There is also a need for one-on-one communication between patients and doctors. Woitowich, who was pregnant with her third child at the time she was interviewed, said that she is eager to share her experience receiving a booster shot — on top of the full vaccination she received earlier — to demonstrate her confidence, as both a pregnant person and a clinician, in the vaccine’s safety.


Race Lens

The long history of medical abuse against Black women

By Kaila Philo - Government and Political Institutions Reporter

The racial gap between Black and brown communities and other racial groups has narrowed since the early stages of the vaccine rollout, but the disparity has persisted among pregnant people of color.

As of Jan. 1, 25.5 percent of Black pregnant people had received at least one shot, compared with 37.0 percent of Hispanic pregnant people and 42.5 percent of white pregnant people.

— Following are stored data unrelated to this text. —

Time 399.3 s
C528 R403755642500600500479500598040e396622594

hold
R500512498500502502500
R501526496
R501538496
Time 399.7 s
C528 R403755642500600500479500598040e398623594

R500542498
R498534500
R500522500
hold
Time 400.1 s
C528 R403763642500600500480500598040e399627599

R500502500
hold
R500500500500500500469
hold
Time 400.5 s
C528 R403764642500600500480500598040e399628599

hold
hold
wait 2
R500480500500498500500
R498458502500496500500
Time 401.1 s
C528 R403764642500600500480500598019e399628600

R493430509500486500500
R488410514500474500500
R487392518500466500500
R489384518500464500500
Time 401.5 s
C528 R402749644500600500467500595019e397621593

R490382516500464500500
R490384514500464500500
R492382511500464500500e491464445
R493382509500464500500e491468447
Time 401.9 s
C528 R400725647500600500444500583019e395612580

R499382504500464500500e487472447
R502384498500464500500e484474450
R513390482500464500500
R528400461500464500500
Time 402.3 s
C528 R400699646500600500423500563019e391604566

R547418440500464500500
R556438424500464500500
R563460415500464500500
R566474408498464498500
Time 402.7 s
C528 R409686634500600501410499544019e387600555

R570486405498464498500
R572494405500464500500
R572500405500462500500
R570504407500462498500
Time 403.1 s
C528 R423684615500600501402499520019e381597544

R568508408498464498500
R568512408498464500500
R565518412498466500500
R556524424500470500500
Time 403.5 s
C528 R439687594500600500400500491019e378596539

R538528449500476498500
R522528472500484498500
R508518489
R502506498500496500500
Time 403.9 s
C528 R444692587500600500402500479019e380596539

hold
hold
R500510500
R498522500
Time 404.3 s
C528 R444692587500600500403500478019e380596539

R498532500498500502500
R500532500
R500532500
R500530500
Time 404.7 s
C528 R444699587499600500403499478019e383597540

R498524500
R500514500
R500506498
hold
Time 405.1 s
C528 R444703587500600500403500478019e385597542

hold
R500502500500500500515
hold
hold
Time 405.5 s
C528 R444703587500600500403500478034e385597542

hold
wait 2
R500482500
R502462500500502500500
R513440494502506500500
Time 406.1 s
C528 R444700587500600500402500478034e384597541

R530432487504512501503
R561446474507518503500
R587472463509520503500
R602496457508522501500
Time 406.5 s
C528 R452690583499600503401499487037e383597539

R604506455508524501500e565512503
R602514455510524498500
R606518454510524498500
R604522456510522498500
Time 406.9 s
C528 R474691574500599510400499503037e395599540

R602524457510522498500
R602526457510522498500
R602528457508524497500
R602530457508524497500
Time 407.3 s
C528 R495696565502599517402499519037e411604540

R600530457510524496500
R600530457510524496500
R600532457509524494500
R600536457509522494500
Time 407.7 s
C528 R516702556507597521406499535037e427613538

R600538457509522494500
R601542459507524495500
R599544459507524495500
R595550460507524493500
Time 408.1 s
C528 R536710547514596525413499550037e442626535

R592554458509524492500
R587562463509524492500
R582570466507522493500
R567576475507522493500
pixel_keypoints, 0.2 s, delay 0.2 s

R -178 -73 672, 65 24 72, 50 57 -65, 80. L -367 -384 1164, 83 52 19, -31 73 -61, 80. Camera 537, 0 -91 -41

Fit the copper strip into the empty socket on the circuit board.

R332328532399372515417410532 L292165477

Only 41.5 percent of pregnant people of all races had received at least one vaccination.

“These three had surgeries performed on them with no consent, no anesthesia, for us to be able to enjoy the benefits of a Pap smear today,” said Ndidiamaka Amutah-Onukagha, associate professor of public health and community medicine at Tufts University School of Medicine. “How we know what techniques to use, how we know how to make incisions and heal women’s bodies is all on the backs of these Black women.”

Between the 1920s and 1980s, residents at teaching hospitals across the South practiced their craft by performing unnecessary hysterectomies on poor Black women, according to legal scholar Dorothy Roberts’s book on the history of medical abuse on Black women, “Killing the Black Body: Race, Reproduction, and the Meaning of Liberty.”

The Black community has been subjected to other forms of reproductive harm. Between 1929 and 1973, the North Carolina Eugenics Board targeted minorities for forced sterilization. Black people made up 39 percent of those targeted until the 1960s, when the rate shot up to 60 percent.

“Black women are more likely to be discriminated against, or to have their pain systems ignored or under-treated,” said Amutah-Onukagha. “Obviously what people like to call implicit bias is more likely to play out when Black people enter the healthcare system around labor and delivery.”


Conclusion (Pregnancy/Vaccines)

Doctors, public health researchers and misinformation specialists who were interviewed for this story coalesced around one way to convince pregnant people to get the vaccine: One-on-one conversations between them and people they trust, ideally their doctors.

“I’ll do anything — explain to them what we’ve seen, what we know, how bad covid is. I’ll hear what they’re thinking about. Why they won’t take it,” said Morris, the OB-GYN in Mississippi. “It takes a long time, and you still can’t convince some patients.”

“People receive information better from people that they know and trust,” Amutah-Onukagha said.